Bien loin donc d’être révélé comme Dieu, Jésus, au fond de la vallée du Jourdain, priait Dieu. Il attendait que Dieu le relevât d’une parole, et cette parole se fit entendre à lui en effet. L’Esprit Saint se manifesta à lui sous l’aspect d’une colombe, et c’est ce même Esprit Saint qui le conduisit au désert, disent les évangiles : Jésus garde ensevelie sa divinité propre de Fils Unique, et se laisse conduire par la divinité de l’Esprit, qu’il répandra sur ses disciples au jour de sa glorification. Il se laisse conduire par celui qui, pourtant, procède éternellement de Lui conjointement au Père. Il vit, par avance, la destinée de tout chrétien, lui qui donne à tout chrétien la grâce de vivre de manière à honorer ce nom. Et c’est par la puissance de l’Esprit, non par la sienne propre, qu’il déclara devant Satan son amour de Dieu et de sa parole.

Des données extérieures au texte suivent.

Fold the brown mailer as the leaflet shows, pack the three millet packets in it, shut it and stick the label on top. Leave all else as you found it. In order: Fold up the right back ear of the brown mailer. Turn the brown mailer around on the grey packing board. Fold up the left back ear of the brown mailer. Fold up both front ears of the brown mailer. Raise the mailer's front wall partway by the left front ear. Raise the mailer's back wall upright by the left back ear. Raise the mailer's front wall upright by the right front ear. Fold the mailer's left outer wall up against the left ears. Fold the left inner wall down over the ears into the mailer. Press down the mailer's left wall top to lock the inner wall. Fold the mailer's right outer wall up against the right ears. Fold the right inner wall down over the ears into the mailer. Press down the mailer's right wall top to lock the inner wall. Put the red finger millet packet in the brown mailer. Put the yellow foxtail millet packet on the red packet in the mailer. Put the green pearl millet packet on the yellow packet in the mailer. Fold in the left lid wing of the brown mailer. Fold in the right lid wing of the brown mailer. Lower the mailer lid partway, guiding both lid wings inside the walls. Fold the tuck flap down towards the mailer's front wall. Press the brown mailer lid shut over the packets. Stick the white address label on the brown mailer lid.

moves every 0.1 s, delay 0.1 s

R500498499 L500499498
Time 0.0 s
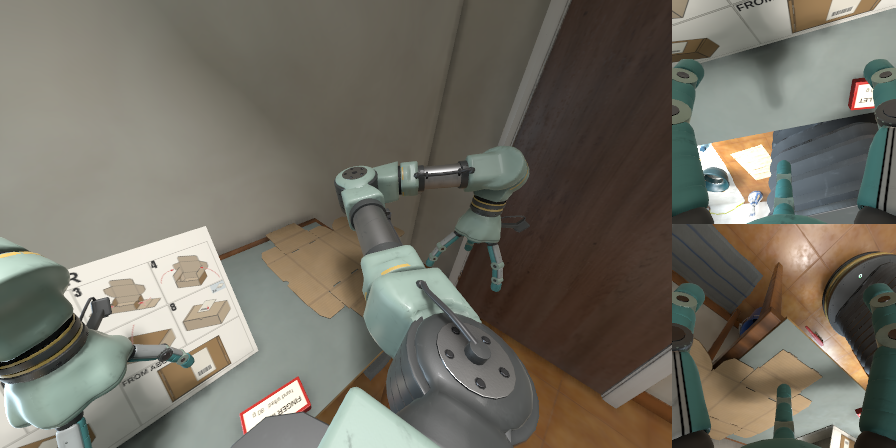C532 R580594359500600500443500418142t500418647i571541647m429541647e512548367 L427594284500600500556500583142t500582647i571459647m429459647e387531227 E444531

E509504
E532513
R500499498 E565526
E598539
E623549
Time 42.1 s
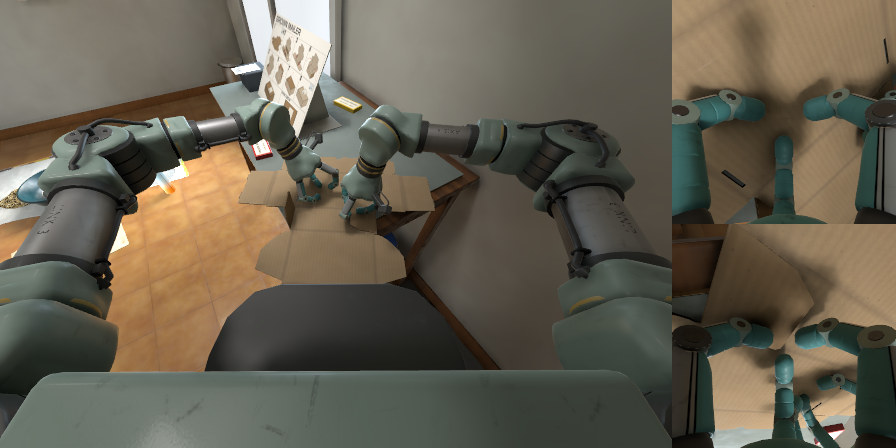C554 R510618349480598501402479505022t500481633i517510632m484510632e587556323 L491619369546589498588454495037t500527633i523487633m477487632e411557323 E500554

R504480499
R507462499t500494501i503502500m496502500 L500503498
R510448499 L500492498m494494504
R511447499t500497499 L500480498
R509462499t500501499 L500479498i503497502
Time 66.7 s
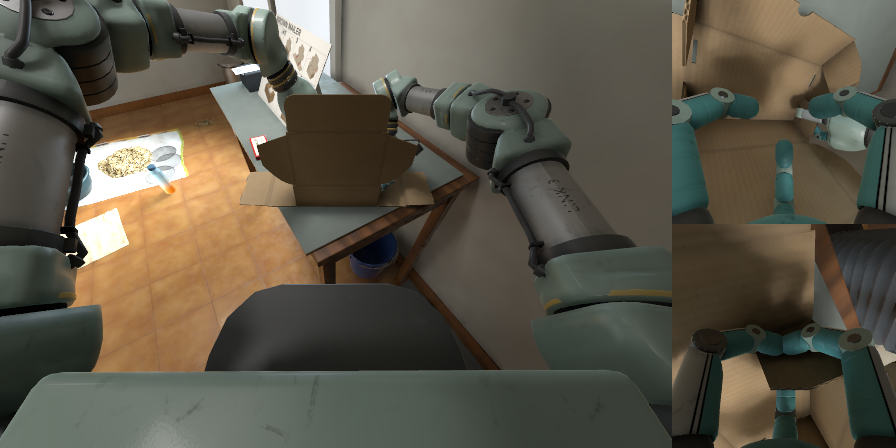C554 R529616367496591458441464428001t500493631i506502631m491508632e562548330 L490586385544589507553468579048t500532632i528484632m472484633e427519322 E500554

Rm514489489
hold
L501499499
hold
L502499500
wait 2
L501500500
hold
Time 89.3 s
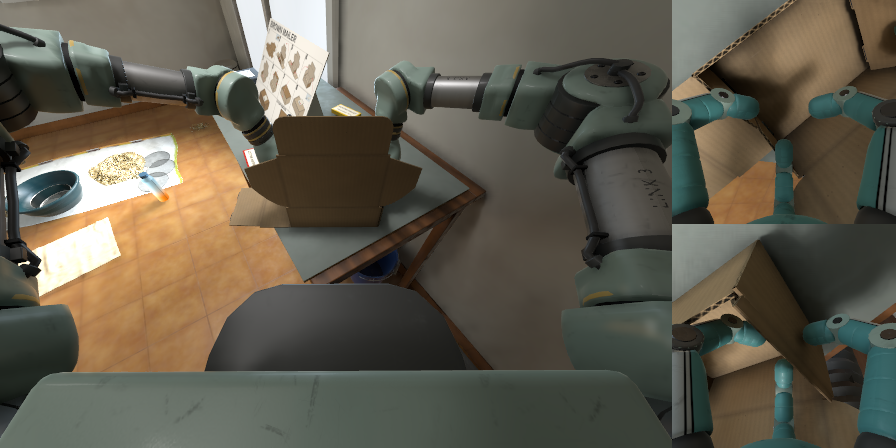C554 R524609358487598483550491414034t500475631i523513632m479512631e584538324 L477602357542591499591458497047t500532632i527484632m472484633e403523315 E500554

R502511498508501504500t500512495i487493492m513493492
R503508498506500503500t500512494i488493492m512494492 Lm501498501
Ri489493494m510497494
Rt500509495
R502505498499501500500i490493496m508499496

Nous n’avons donc pas à chercher d’excuses à nos infidélités en arguant que nous ne sommes pas Dieu, comme était Jésus, lui qui ne fit aucun usage pour soi de sa puissance divine. Mais que Jésus ait été révélé comme Dieu, ainsi que Pierre, Jacques et Jean en ont témoigné à l’Eglise au lendemain de la Pâque du Seigneur, selon ce que Jésus leur avait prescrit, cela fait de la montagne du Thabor notre horizon et notre phare sur la route où nous sommes guidés, non par la vue, mais par la foi et l’écoute de la parole de Jésus, qui est notre Chemin dans les ténèbres de ce monde. Pierre, Jacques et Jean ont vu l’éclat de cette gloire, mais nous lisons que cela devint alors pour eux un sujet de crainte. Pourtant la révélation dont ils furent témoins et dont ils témoignèrent auprès du reste des disciples nous est un gage que l’humanité est destinée pour être unie à Dieu, et que dans notre chair nous verrons l’homme Dieu dans sa gloire, si nous vivons les épreuves de ce temps en nous laissant guider, comme Jésus, par l’Esprit-Saint.